CPX Drone Claw


In this project we’ll show you how to build a DIY Drone Claw.


We designed and 3D Printed a claw attachment for the DJI Mavic Pro. This doesn’t obstruct the vision sensors so we can fly safely with obstacle avoidance.


This build can be used for educational projects like the classic egg drop or even delivering small objects.


You can also use this to pick up the trash, carry objects to research sites or even camping grounds. There’s a lot of tasks that you can do with a claw attachment.

Light Pipes

The on board light sensor on the Circuit Playground Express activates the claw with a light pipe connected to the LEDs on the drone!

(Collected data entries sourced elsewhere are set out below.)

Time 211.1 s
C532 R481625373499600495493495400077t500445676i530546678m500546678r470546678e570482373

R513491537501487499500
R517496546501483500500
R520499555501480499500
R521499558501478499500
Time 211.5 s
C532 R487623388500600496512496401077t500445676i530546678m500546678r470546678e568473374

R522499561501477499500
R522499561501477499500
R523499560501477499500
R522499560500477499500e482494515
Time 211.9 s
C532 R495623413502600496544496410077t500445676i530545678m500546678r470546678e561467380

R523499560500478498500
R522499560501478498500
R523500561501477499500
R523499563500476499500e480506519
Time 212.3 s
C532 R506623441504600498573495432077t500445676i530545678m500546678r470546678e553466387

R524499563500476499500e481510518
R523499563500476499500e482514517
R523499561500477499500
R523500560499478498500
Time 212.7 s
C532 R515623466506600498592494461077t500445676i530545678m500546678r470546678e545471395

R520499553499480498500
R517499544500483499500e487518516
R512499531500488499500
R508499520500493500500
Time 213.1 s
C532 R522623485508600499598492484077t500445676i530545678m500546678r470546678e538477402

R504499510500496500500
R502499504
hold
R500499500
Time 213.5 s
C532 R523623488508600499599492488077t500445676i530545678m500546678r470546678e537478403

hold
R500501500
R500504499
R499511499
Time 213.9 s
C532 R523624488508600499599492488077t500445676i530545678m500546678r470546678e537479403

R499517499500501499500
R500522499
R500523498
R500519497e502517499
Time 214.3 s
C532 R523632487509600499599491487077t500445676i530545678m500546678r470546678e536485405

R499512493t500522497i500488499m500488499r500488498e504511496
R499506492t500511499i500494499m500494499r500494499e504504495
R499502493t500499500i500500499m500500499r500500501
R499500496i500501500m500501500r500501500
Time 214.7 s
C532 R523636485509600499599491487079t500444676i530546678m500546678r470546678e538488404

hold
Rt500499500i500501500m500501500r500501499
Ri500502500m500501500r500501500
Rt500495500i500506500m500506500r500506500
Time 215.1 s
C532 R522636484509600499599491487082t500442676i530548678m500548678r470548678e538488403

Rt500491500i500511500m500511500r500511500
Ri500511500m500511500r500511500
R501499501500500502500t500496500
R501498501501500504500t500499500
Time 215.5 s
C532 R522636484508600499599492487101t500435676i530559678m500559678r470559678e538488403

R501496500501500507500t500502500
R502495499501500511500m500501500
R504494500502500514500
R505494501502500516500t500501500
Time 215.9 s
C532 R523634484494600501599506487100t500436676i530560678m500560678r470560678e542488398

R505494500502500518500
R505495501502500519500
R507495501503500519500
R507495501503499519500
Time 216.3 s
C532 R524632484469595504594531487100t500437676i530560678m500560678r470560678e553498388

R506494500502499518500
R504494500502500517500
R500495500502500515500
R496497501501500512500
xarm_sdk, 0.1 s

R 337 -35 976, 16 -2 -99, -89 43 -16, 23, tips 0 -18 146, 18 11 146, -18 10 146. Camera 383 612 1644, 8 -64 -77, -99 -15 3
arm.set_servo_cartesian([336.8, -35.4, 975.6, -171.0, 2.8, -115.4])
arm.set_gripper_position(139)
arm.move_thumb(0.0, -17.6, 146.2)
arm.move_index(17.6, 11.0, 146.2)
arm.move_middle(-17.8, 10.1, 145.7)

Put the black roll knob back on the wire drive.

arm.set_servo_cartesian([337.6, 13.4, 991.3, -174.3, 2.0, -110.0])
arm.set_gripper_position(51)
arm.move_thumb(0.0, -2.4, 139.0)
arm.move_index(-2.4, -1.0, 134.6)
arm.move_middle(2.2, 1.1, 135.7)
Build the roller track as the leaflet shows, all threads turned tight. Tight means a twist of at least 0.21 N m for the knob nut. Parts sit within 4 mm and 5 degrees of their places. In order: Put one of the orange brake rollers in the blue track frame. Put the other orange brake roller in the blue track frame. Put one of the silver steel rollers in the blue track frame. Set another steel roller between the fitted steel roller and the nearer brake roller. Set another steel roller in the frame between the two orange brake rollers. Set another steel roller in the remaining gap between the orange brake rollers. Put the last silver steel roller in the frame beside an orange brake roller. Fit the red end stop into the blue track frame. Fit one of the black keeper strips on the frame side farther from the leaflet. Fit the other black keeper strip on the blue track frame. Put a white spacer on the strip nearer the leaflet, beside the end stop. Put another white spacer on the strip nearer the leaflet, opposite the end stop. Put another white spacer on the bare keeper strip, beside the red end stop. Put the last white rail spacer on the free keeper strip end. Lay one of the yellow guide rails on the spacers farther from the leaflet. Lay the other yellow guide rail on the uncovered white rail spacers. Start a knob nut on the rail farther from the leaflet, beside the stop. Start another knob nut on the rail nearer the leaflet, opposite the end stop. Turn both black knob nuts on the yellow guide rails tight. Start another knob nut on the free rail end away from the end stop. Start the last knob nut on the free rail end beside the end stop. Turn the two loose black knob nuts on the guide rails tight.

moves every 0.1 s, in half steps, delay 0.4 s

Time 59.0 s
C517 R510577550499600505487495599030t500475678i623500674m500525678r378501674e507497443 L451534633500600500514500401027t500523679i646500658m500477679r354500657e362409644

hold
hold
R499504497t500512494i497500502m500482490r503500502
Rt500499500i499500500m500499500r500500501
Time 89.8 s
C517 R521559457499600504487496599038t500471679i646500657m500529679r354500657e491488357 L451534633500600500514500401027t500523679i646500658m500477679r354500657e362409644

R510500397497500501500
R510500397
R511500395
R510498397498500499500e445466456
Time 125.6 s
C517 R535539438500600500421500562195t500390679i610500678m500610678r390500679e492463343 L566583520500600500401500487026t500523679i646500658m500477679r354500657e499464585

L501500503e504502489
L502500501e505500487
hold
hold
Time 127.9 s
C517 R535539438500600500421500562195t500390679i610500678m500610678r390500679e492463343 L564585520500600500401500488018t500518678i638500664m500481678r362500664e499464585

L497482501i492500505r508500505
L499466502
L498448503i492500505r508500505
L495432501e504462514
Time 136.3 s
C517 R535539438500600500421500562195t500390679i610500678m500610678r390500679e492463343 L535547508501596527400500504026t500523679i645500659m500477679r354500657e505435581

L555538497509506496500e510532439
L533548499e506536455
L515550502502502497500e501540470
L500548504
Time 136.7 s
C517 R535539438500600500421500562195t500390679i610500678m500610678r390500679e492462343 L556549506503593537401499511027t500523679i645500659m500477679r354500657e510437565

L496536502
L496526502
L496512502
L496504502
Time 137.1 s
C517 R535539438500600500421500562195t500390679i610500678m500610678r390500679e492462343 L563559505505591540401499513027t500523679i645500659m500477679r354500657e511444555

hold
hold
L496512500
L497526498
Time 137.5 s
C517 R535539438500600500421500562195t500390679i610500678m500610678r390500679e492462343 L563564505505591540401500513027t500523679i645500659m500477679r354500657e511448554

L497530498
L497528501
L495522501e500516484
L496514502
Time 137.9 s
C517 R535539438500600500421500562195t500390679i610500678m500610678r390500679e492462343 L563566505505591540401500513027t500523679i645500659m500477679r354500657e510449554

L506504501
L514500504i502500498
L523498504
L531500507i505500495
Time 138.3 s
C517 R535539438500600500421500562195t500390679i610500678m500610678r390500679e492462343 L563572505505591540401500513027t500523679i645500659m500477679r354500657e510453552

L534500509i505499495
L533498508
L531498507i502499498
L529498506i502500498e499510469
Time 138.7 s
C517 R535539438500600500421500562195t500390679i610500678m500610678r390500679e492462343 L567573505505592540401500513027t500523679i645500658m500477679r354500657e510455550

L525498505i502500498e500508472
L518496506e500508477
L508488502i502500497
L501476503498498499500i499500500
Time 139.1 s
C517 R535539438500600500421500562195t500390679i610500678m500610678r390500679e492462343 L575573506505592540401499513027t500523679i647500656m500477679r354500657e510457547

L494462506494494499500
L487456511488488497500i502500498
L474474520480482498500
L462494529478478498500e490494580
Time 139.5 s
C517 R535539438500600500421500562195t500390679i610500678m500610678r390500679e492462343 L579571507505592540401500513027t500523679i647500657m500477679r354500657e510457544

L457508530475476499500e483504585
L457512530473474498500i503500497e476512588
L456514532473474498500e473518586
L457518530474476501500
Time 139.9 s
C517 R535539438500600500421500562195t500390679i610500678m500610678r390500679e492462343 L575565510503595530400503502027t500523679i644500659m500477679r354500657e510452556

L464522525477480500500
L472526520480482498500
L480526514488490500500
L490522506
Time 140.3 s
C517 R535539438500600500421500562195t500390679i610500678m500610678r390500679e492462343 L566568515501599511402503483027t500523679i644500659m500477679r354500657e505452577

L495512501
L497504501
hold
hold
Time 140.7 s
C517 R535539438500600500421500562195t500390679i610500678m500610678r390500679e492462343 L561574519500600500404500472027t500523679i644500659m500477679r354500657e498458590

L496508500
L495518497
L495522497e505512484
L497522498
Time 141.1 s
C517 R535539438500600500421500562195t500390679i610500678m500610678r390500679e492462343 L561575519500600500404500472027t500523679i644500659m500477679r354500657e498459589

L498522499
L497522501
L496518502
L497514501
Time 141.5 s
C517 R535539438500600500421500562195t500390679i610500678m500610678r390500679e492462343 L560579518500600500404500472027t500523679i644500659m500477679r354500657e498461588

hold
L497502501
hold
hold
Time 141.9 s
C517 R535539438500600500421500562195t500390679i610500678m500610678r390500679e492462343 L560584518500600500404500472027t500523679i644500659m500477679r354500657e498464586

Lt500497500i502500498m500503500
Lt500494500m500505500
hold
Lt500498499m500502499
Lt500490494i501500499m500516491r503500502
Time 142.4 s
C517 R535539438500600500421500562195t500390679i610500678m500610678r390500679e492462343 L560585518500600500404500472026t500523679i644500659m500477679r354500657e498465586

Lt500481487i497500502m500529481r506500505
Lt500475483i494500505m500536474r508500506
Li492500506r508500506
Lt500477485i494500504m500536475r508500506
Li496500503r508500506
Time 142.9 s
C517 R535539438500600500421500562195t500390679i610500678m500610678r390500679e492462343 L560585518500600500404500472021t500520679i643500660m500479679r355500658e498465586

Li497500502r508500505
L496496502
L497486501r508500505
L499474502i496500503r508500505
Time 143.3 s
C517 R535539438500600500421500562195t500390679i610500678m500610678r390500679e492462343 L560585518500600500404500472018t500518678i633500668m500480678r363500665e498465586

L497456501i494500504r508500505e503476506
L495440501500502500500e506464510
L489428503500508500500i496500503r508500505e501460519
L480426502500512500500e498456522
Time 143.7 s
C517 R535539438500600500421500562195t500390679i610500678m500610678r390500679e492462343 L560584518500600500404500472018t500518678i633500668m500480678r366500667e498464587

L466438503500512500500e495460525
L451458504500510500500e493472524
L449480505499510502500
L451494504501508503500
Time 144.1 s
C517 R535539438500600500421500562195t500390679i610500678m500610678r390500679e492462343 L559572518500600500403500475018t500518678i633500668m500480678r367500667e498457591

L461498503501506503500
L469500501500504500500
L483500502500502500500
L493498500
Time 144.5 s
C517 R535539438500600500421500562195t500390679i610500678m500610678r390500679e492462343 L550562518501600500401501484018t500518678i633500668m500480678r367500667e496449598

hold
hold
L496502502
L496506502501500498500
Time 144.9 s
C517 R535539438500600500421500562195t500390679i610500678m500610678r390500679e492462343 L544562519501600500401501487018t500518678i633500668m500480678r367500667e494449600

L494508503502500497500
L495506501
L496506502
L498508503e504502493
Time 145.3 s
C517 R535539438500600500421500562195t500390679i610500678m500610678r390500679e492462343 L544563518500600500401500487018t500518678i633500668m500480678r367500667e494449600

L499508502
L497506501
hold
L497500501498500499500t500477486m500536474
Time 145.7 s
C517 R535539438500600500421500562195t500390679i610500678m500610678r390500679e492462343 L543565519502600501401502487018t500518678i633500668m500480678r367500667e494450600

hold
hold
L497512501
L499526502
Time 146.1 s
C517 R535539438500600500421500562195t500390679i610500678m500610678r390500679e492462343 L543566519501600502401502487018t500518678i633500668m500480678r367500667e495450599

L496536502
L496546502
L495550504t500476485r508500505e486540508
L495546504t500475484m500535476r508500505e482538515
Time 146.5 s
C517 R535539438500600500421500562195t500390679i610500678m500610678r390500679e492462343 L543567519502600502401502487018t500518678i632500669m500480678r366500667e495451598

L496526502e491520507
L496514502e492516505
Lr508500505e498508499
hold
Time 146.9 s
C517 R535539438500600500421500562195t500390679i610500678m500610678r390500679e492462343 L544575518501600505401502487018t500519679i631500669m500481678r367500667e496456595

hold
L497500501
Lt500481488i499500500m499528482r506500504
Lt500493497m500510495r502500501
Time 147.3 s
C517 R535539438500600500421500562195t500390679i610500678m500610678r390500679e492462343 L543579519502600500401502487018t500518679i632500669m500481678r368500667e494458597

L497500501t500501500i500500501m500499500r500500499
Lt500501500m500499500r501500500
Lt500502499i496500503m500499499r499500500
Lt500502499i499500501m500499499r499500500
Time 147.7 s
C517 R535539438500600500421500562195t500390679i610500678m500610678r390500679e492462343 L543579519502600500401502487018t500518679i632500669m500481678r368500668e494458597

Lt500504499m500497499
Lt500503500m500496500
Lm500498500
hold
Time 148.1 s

3D Printed Light Leak Proof Case

The Circuit Playground Express mounts inside our 3d printed enclosure to block out all light, so you can use it on any project that uses the light sensor!

The Claw


The claw is actuated using a micro servo and remotely triggered using the remote controller.


We’re using the Light Sensor on the Adafruit Circuit Playground to detect when the LEDs are on.


Trigger with Light Pipes


A light pipe tunnels the LEDs on the Drone into the 3D printed enclosure.

So the servo opens and closes when the LEDs are remotely turned on and off.

Payload Weight 

The Mavic Pro has a maximum payload capacity of about 2 lbs or 990 grams.

This gives us enough lift for use in situations such as research, where you would need to move around small specimens or even something like beach clean up!


Listed below are all the components and hardware screws you'll need to build your own drone claw!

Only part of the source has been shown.